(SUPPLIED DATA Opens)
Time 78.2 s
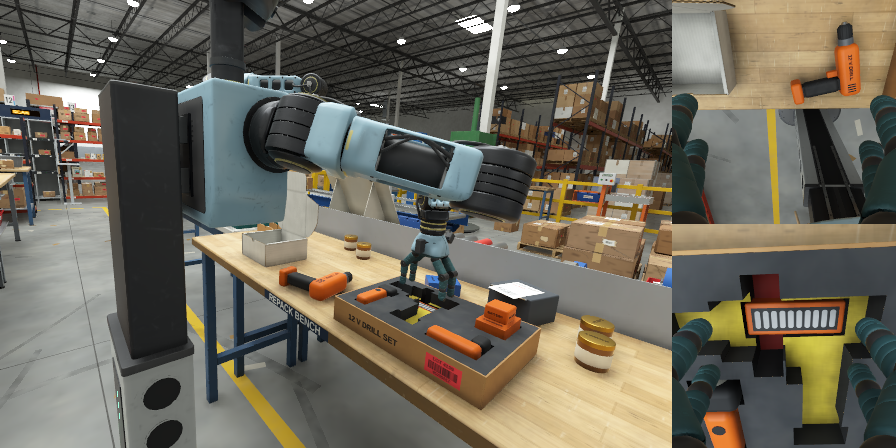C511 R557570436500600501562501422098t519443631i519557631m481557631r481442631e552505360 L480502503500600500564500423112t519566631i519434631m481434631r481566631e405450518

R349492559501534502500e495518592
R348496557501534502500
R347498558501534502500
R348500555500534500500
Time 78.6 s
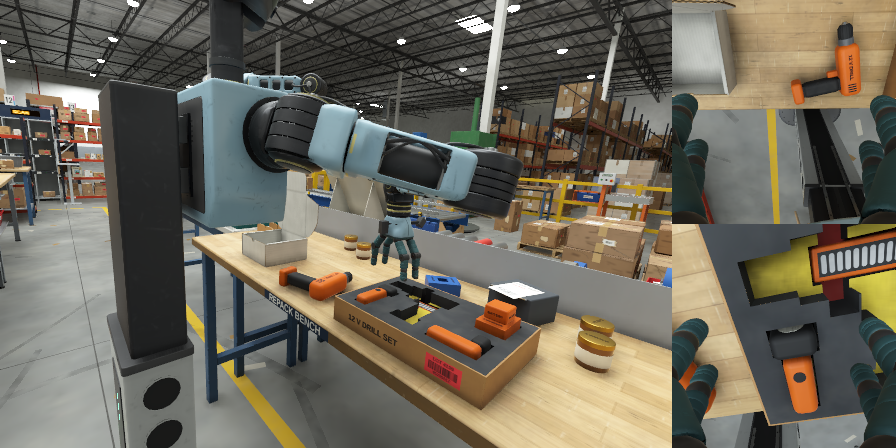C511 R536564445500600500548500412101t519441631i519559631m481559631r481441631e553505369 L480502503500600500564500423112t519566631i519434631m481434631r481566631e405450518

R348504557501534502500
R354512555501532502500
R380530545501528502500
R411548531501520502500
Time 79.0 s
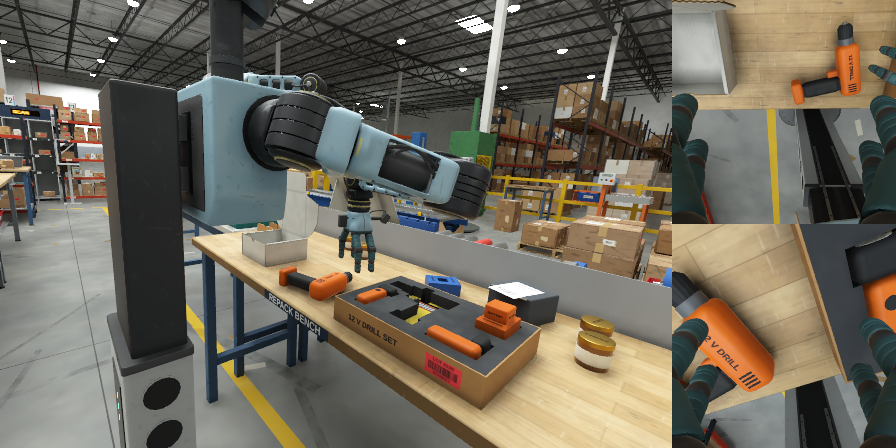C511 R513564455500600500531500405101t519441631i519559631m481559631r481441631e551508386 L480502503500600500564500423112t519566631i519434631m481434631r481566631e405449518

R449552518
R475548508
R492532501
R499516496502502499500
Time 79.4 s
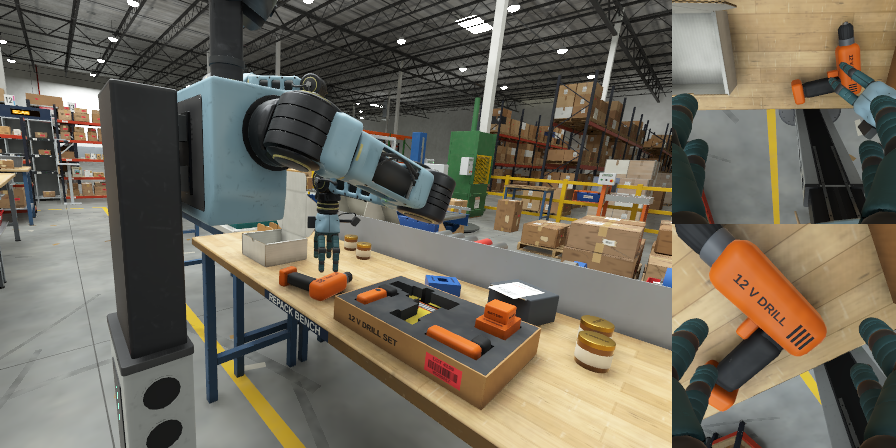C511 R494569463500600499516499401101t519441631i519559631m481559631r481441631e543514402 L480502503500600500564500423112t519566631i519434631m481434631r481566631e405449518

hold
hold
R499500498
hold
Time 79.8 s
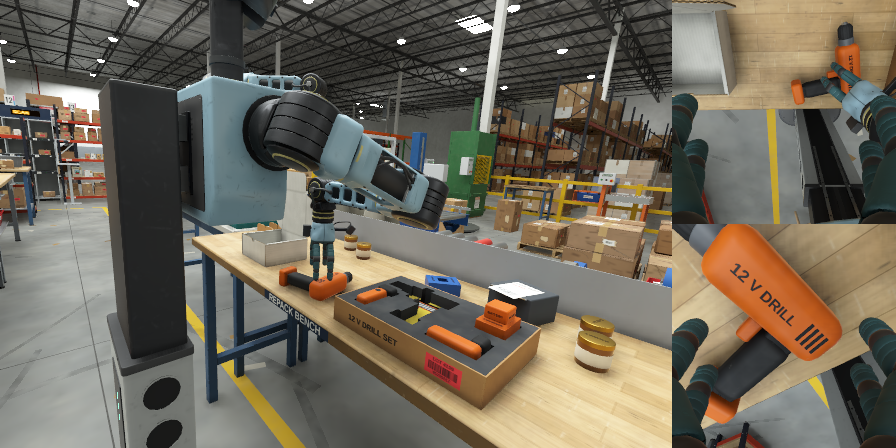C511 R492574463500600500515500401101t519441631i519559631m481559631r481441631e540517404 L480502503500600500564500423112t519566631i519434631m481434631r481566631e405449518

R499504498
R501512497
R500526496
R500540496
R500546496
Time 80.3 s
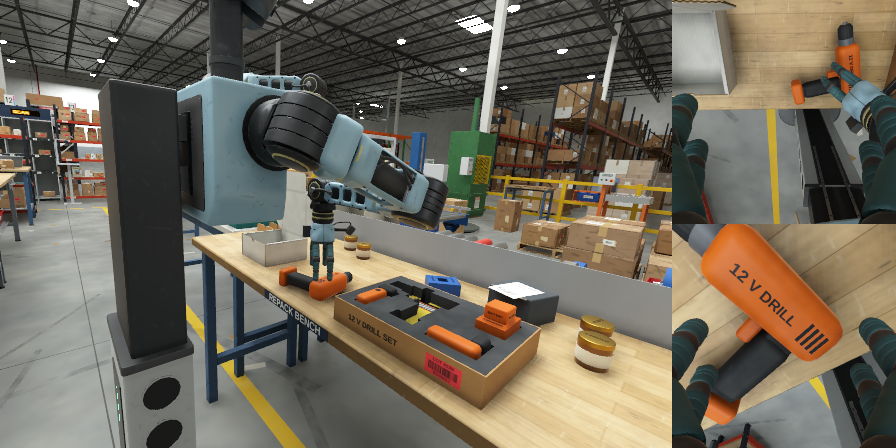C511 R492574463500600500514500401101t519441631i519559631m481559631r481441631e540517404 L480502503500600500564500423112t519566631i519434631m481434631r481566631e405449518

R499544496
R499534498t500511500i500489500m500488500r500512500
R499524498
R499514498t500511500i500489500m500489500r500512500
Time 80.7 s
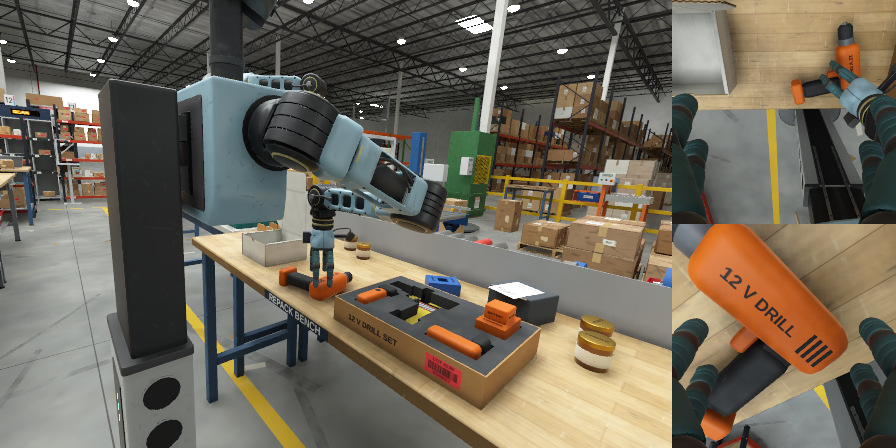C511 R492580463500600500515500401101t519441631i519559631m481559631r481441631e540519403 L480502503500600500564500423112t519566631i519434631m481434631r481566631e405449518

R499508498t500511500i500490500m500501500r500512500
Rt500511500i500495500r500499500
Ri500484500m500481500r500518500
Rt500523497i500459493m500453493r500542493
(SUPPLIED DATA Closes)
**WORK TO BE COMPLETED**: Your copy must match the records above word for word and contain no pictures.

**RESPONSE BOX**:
Time 78.2 s
C511 R557570436500600501562501422098t519443631i519557631m481557631r481442631e552505360 L480502503500600500564500423112t519566631i519434631m481434631r481566631e405450518

R349492559501534502500e495518592
R348496557501534502500
R347498558501534502500
R348500555500534500500
Time 78.6 s
C511 R536564445500600500548500412101t519441631i519559631m481559631r481441631e553505369 L480502503500600500564500423112t519566631i519434631m481434631r481566631e405450518

R348504557501534502500
R354512555501532502500
R380530545501528502500
R411548531501520502500
Time 79.0 s
C511 R513564455500600500531500405101t519441631i519559631m481559631r481441631e551508386 L480502503500600500564500423112t519566631i519434631m481434631r481566631e405449518

R449552518
R475548508
R492532501
R499516496502502499500
Time 79.4 s
C511 R494569463500600499516499401101t519441631i519559631m481559631r481441631e543514402 L480502503500600500564500423112t519566631i519434631m481434631r481566631e405449518

hold
hold
R499500498
hold
Time 79.8 s
C511 R492574463500600500515500401101t519441631i519559631m481559631r481441631e540517404 L480502503500600500564500423112t519566631i519434631m481434631r481566631e405449518

R499504498
R501512497
R500526496
R500540496
R500546496
Time 80.3 s
C511 R492574463500600500514500401101t519441631i519559631m481559631r481441631e540517404 L480502503500600500564500423112t519566631i519434631m481434631r481566631e405449518

R499544496
R499534498t500511500i500489500m500488500r500512500
R499524498
R499514498t500511500i500489500m500489500r500512500
Time 80.7 s
C511 R492580463500600500515500401101t519441631i519559631m481559631r481441631e540519403 L480502503500600500564500423112t519566631i519434631m481434631r481566631e405449518

R499508498t500511500i500490500m500501500r500512500
Rt500511500i500495500r500499500
Ri500484500m500481500r500518500
Rt500523497i500459493m500453493r500542493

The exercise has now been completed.